Whole Cabbage Kraut
Go on, buy the whole cabbage and make enough sauerkraut to ensure your gut is well cared for this lockdown. Seriously, making a whole cabbage kraut is easy and economical. Use the thicker outer leaves and get a beautiful bright green kraut. Slice the core thinly and throw it in. There shouldn't be a scrap of cabbage left. This is the self care project - a healthy gut supports a healthy mind.
1 whole cabbage (usually about 2-4 kilos)
2 tsp of salt, per kilo of cabbage
2 teaspoons spices per kilo of cabbage, such as:
- juniper berries
- caraway seeds
- mustard seeds
- celery seeds
- dill seed or dry dill tips
- whole black pepper corn
Wash the whole head of cabbage. Remove any leaves that are slimy.
Divide the cabbage into manageable pieces. Slice each piece, including the other leaves and core, finely.
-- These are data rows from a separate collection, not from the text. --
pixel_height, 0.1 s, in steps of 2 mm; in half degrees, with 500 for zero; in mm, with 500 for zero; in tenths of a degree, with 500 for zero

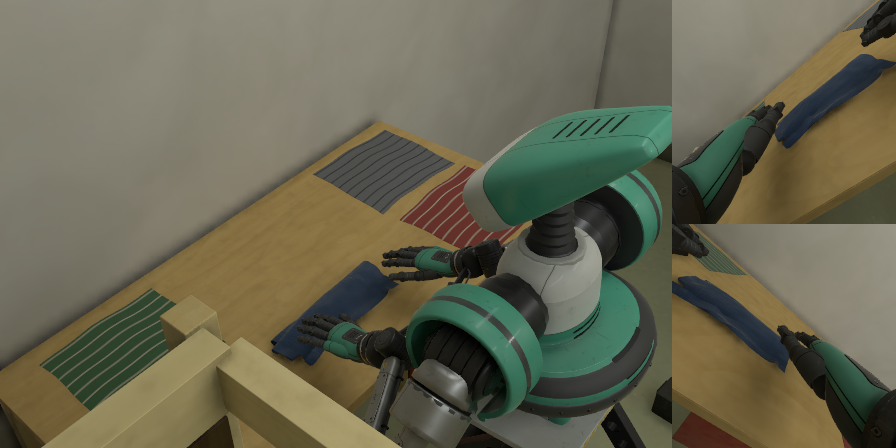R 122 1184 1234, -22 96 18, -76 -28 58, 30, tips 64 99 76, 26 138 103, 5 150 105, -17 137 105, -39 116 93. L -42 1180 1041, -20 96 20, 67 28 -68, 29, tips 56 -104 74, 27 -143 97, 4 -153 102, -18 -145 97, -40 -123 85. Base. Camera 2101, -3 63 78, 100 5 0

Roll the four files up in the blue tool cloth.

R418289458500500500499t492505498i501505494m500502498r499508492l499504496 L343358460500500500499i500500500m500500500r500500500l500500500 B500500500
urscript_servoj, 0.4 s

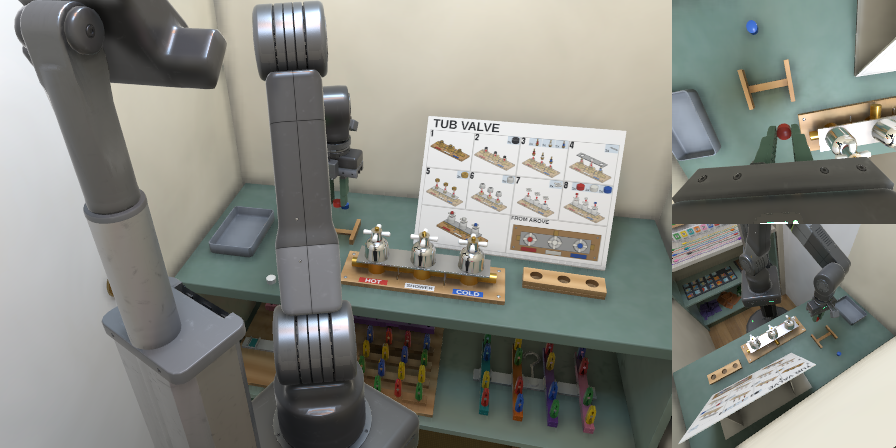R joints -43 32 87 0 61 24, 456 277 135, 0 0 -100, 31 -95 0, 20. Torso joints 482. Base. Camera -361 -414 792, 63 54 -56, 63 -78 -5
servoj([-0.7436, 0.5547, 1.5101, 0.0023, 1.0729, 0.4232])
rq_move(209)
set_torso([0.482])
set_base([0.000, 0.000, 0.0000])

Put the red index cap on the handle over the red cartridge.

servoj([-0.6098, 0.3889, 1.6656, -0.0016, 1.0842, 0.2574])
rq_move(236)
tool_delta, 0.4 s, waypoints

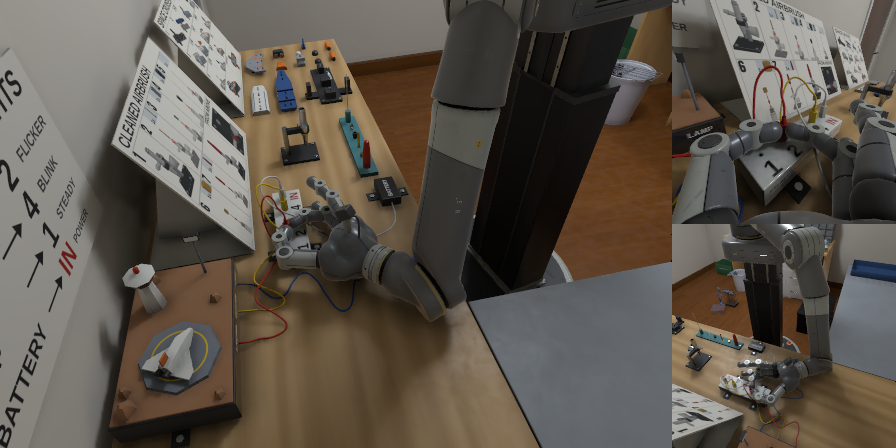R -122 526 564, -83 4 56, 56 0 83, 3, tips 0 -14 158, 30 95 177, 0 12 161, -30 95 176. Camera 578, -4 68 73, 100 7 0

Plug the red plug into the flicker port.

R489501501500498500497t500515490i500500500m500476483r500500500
Put into a large bowl and add salt and spices.
Now to break down the cabbage. Do this either with your hands, by squeezing the cabbage or pounding using a weighted instrument. This might take up to 5 minutes or more. Break down the cabbage until it is very wet. Take a fist full of cabbage and if juice runs out when you squeeze you know it is ready.
Pack cabbage tightly into clean glass jar that has at 3 litre capacity or a few smaller jars. Press the cabbage down so liquid rises above the produce and air bubbles are released. Seal with lid or airlock.
Place your jar in a cool dry place for at least 2 -7 days. This is the period of fermentation. In this time, you will notice your sauerkraut will bubble and some juice may escape. Simply open lid, wipe jar down and push down any cabbage that rises up under the liquid, then replace lid, . After 2 days, try your sauerkraut. If you are happy with the flavour place sauerkraut in the refrigerator. Sauerkraut may be eaten immediately but will improve with time (we suggest a week).
* If you do not have enough liquid to sufficiently cover cabbage you can top up with water.